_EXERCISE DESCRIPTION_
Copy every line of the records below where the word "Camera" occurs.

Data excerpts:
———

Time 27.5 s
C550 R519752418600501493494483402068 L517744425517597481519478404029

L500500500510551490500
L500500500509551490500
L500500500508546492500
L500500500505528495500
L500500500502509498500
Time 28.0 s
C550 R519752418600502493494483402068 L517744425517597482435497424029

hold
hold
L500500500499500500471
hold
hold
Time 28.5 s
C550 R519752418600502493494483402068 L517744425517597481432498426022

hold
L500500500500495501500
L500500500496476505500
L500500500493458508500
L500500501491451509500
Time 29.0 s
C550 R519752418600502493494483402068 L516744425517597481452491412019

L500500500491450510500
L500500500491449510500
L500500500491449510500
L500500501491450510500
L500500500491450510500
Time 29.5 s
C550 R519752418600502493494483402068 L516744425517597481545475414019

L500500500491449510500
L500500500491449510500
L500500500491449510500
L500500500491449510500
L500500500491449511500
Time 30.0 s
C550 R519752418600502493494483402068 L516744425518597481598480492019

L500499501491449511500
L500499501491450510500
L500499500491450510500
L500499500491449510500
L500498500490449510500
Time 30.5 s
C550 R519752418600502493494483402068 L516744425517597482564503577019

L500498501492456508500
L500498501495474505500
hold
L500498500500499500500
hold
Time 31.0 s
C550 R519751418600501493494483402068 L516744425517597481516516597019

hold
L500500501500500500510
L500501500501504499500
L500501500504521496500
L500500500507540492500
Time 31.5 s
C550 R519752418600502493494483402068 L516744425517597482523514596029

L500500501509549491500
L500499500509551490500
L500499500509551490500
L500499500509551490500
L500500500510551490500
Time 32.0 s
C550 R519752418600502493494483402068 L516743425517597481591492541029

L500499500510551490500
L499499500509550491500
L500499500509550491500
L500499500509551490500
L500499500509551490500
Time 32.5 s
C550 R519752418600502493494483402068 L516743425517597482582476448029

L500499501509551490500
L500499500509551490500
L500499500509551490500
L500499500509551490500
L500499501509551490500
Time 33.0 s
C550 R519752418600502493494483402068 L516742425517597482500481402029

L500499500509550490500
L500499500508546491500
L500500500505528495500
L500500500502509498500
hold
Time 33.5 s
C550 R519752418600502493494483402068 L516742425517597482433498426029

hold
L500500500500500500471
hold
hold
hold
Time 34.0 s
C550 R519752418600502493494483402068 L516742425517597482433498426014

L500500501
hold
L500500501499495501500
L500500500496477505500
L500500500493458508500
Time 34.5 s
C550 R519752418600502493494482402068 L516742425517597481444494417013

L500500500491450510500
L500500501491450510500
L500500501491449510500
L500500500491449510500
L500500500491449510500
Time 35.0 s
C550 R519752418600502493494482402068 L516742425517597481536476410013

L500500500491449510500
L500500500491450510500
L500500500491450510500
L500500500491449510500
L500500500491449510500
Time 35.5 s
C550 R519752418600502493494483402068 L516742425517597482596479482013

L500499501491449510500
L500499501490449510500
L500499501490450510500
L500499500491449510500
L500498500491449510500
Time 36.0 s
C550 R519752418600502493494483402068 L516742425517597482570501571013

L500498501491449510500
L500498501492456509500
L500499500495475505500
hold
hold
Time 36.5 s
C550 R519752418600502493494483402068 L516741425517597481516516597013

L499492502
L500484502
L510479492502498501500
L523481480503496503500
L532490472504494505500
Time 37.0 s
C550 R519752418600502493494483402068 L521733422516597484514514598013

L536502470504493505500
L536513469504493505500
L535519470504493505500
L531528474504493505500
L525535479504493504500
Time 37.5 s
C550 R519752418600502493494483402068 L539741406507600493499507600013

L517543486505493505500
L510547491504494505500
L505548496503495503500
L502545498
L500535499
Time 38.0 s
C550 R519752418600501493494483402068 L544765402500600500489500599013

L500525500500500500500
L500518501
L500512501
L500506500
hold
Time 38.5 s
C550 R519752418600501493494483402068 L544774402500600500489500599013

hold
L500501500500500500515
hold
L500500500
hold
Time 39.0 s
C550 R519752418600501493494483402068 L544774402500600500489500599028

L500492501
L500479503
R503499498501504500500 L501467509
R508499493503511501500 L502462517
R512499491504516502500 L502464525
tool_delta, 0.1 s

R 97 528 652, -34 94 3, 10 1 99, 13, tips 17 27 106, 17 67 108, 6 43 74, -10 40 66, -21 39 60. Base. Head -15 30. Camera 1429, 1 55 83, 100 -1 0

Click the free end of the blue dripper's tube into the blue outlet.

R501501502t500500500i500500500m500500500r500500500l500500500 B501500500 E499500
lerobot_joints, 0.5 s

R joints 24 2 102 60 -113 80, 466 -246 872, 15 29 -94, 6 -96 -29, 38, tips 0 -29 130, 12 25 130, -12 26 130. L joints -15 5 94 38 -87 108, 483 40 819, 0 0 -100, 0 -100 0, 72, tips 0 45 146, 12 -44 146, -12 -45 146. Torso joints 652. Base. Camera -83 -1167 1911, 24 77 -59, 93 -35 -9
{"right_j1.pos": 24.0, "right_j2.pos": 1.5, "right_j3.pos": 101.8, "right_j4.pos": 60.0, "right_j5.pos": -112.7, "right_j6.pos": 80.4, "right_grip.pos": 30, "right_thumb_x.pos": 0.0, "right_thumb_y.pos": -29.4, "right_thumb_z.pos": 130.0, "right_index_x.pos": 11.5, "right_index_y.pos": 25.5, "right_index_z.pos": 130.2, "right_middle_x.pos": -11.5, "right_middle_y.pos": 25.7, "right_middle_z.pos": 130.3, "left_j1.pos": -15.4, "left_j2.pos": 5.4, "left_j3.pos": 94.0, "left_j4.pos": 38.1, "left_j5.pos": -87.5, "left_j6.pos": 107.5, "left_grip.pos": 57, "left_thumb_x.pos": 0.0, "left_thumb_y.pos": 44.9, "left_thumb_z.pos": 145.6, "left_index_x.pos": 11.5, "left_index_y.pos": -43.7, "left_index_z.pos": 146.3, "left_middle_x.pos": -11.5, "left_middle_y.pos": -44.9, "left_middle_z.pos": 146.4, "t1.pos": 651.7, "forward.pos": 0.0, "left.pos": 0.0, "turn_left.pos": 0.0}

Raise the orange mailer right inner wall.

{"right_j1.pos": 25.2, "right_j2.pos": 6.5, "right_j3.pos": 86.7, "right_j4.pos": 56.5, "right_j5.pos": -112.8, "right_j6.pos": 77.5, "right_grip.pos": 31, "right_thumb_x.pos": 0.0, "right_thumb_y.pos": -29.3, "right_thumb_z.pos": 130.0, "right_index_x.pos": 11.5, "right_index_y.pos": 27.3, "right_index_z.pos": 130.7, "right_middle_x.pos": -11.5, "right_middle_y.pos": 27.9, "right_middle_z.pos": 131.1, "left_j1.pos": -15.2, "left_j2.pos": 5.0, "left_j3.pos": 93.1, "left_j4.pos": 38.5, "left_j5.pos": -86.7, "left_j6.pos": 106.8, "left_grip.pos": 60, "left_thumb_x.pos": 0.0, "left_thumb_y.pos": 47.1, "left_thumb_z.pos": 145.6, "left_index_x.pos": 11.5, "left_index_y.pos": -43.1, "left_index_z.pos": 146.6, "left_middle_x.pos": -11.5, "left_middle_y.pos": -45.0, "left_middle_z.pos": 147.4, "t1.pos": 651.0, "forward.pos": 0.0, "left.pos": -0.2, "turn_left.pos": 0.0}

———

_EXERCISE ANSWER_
R 97 528 652, -34 94 3, 10 1 99, 13, tips 17 27 106, 17 67 108, 6 43 74, -10 40 66, -21 39 60. Base. Head -15 30. Camera 1429, 1 55 83, 100 -1 0
R joints 24 2 102 60 -113 80, 466 -246 872, 15 29 -94, 6 -96 -29, 38, tips 0 -29 130, 12 25 130, -12 26 130. L joints -15 5 94 38 -87 108, 483 40 819, 0 0 -100, 0 -100 0, 72, tips 0 45 146, 12 -44 146, -12 -45 146. Torso joints 652. Base. Camera -83 -1167 1911, 24 77 -59, 93 -35 -9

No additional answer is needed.